When on the subject of atrocities, haute couture is not the first thing that springs to mind. A recent and quite surreal New York Times spread on Myanmar has helped us understand why.
Published in T: The New York Times Style Magazine’s May travel issue, the aptly titled ‘What Happened Here’ mulls the ethicality of travelling to the country due to the brutal campaign against the Rohingya in Rakhine state.
Shudders in Myanmar’s tourism industry suggest it’s a question many westerners are grappling with, but among the mentions of ethnic slaughter, mass gang rape and burned villages are photographs of a model touting designer clothes.
The model, Alek Wek, who fled to the UK in 1991 to escape violence in her own country of Sudan, wears eye-wateringly expensive garments, including a Giorgio Armani coat, Prada corset, Gucci gloves, and Chanel jacket.
Some pieces are past the US$5,000 mark, a fact we know because the prices and brands are given in each photograph.
Wek is seen striking various poses around Inle Lake; next to pagodas, on a pier and in a boat, but none of the 2019 pre-fall collections resonate with the British subjugation of Burma, its sorry decades under the dictator Gen Ne Win and other focuses of the text.

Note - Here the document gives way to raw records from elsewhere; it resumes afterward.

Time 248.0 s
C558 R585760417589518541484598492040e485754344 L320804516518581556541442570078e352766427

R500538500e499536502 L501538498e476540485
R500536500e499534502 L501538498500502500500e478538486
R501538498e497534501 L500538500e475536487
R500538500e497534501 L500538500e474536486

Social media users did not criticize Wek, who has worked with the United Nations High Commissioner for Refugees since 2012, nor did they target the photographer, writer or stylist.
Most of the ire was reserved for the editor who decided on the awkward juxtaposition. Online, where the article is titled ‘The Quandary of Myanmar: Will Starving the Country of Visitors Make Things Better?’, is an embedded slideshow of the photographs with the garment prices and links to the fashion outlets.
“What do they want out of this marketing?” activist Thinzar Shunlei Yi told Myanmar Mix.
Using stories of beleaguered people to create attention and revenue is “unethical and inhumane,” she said, adding, “I’m disappointed and demand an apology for the general public in Myanmar and the Rohingya population.”
Some Facebook users also expressed their exasperation at the fashion shoot/atrocities combo.
“What the hell is the NYT thinking?!” wrote one person, who was shocked to find a “stylized shoppers’ guide” inserted in a story about genocide.
Another netizen summed up the general sentiment by posting alongside the original article: “It doesn’t get more distasteful and offensive than this.”
The New York Times was contacted for comment.